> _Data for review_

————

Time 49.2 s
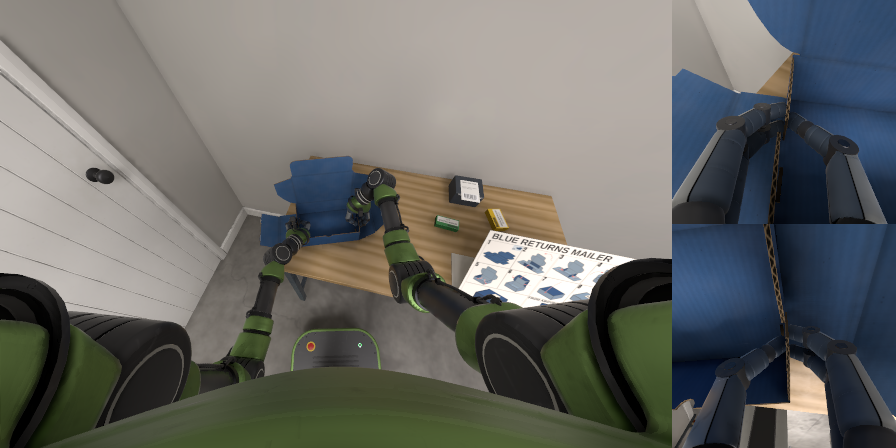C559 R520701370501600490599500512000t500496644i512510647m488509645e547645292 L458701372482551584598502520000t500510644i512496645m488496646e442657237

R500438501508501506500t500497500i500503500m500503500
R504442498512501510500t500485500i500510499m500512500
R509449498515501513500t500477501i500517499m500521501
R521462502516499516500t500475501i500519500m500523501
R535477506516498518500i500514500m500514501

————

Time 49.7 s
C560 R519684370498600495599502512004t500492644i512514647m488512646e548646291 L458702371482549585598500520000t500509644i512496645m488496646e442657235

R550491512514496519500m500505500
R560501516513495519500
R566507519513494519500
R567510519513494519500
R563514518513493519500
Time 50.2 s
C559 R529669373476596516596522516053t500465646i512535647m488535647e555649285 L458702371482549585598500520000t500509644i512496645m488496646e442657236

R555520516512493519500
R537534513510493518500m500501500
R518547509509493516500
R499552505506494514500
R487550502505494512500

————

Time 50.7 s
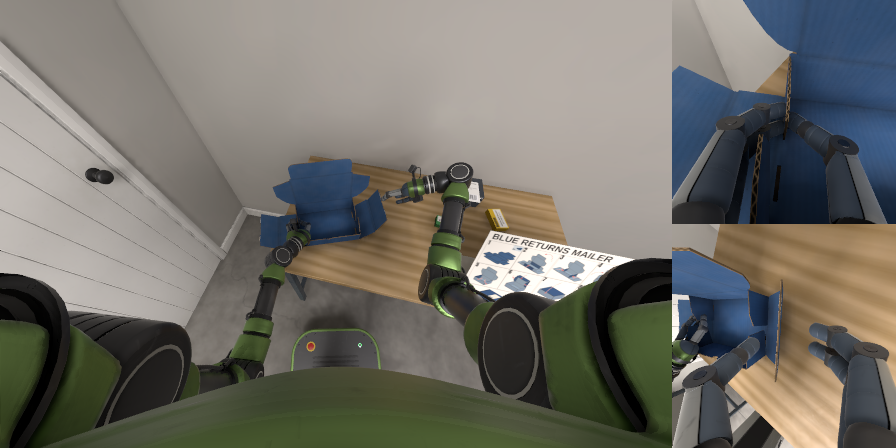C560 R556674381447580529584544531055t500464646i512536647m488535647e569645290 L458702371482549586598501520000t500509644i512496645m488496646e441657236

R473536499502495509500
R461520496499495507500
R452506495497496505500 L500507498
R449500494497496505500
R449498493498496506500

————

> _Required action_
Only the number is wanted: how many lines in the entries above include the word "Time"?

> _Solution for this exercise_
4